Выбрать главу

— И в своих показаниях они рассказывали, как тяжело это перенесли. А теперь перейдем к одному вечеру в начале ноября сорок третьего года. Расскажите нам, что произошло в тот вечер.

— В барак пришли охранники-эсэсовцы и сам Фосс. Они приказали капо забрать три пары близнецов. Сверху привели несколько молодых ребят из Дании, одного поляка постарше и медрегистратора. Его звали Менно Донкер. Их увели. Они были близки к истерике. Доктор Тесслар сидел рядом со мной. Мы знали, в каком виде получим их обратно. Мы были страшно подавлены.

— Сколько времени ждали вы и доктор Тесслар?

— Полчаса.

— И что случилось потом?

— Пришли два охранника-эсэсовца и Эгон Соботник — медрегистратор и санитар. Он сказал доктору Тесслару, что ему надо пойти в пятый барак. Что там началась паника и нужно успокоить людей. Доктор Тесслар поспешил туда.

— Сколько времени он отсутствовал?

— Он ушел сразу после семи, а вернулся вместе с жертвами вскоре после одиннадцати. Их принесли на носилках.

— Значит, этих четырнадцать человек прооперировали немного больше чем за четыре часа.
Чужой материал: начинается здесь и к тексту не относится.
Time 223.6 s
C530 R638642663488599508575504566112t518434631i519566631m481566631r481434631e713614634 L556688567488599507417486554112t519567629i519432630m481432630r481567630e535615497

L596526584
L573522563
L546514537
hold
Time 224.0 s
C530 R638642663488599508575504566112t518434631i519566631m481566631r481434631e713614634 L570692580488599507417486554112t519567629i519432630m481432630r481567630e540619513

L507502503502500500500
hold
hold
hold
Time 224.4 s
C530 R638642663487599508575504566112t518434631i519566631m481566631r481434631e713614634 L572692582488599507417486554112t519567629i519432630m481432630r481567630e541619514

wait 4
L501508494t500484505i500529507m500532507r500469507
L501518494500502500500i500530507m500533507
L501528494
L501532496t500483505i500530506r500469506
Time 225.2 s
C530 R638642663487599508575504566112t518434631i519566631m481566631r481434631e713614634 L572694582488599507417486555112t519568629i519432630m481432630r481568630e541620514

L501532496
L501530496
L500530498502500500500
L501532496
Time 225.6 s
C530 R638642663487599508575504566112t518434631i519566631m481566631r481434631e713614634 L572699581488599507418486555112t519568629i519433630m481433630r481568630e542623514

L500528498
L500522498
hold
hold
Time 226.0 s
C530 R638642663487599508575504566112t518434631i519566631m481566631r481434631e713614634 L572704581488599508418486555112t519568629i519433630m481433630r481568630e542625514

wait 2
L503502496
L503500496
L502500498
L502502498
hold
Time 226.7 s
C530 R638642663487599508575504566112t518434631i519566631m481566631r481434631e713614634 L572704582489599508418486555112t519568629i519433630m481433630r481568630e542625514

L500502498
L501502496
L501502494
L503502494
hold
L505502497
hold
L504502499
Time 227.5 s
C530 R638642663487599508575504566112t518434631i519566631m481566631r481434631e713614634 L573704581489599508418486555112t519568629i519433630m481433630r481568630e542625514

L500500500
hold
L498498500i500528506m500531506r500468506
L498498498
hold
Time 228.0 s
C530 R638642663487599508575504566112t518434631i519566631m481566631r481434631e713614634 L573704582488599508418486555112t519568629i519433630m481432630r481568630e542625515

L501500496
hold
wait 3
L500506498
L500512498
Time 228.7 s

Если операции делал один хирург, получается примерно по пятнадцать минут на человека?

— Да.

— Что говорил доктор Тесслар — были там другие хирурги?

— Нет, только Адам Кельно.

— А когда один хирург делает несколько операций подряд по пятнадцать минут на каждую, то времени на то, чтобы стерилизовать инструменты и мыть руки, у него не остается. Что происходило в это время в третьем бараке?

— Бедлам — сплошные крики и кровь.

— Вы работали на первом этаже, а доктор Тесслар на втором, верно?

— Да.

— Вы с ним виделись в ту ночь?

— Часто. Мы бегали друг к другу всякий раз, когда у кого-то наступало критическое состояние. Первой поднялась наверх я, чтобы помочь ему — один человек там умирал.

— Чем кончилось дело?

— Он умер от шока.

— И вы смогли вернуться к своим пациентам?

— Да. Тут пришла доктор Пармантье, и слава Богу, что она там оказалась и могла помочь. Мы не могли справиться с тяжелыми кровотечениями и были почти беспомощны. У нас не хватало даже воды, чтобы давать им пить. Доктор Тесслар просил доктора Кельно прийти, но безуспешно. Они лежали, истекая кровью и крича, на деревянных нарах с соломенными матрацами. В отгороженном конце барака люди, сошедшие с ума после экспериментов Фленсберга, начали буйствовать. Я поняла, что не могу остановить кровотечение у Тины Блан-Эмбер, и мы вынесли ее в коридор, подальше от других. В два часа ночи она была уже мертва. Мы бились всю ночь. Каким-то чудом нам втроем удалось спасти жизнь остальным. На рассвете пришли немцы, чтобы забрать Тину и того человека. Эгон Соботник выписал свидетельства о смерти, которые мы подписали. А потом я слышала, что ему было приказано изменить причину смерти и написать «тиф».

На балконе раздались рыдания, и какая-то женщина выбежала из зала.

Баннистер заговорил так тихо, что его не было слышно, и ему пришлось повторить вопрос:

— Доктор Кельно хоть раз приходил проведать этих пациентов?

— Он несколько раз подходил к дверям барака. И один раз заглянул внутрь.

— Мог ли он при этом заметить, что они в хорошем настроении?

— Вы что, шутите?

— Уверяю вас, что нет.

— Они еще несколько месяцев были в тяжелом состоянии. Я была вынуждена отправить сестер Кардозо обратно на завод, хотя и знала, что Эмма долго не протянет. Хуже всех было Симе Галеви, и я оставила ее своей помощницей, чтобы она не попала в газовую камеру.

— У вас есть какие-нибудь сомнения относительно того, кто делал эти операции?

— Я протестую, милорд, — произнес Хайсмит без особого энтузиазма.

— Протест принят. Свидетельница не должна отвечать на этот вопрос.

Она молчала. Но взгляд ее, устремленный на Адама Кельно, был достаточным ответом.

29

Машина, где сидели Линка и Арони, неслась вдоль австрийской границы среди холмистых полей Моравии. Арони, который спал сидя, то и дело роняя голову и рывком снова поднимая ее, внезапно проснулся, словно где-то внутри у него зазвонил будильник.

— Я не совсем понимаю, как тебе удалось добиться такой помощи от Браника, — сказал Линка.

Арони зевнул и закурил сигарету.

— Просто мы с ним говорим на одном языке. На языке концлагеря. Браника в Освенциме чуть не повесили за участие в подполье.

Линка пожал плечами. Он так и не мог это понять.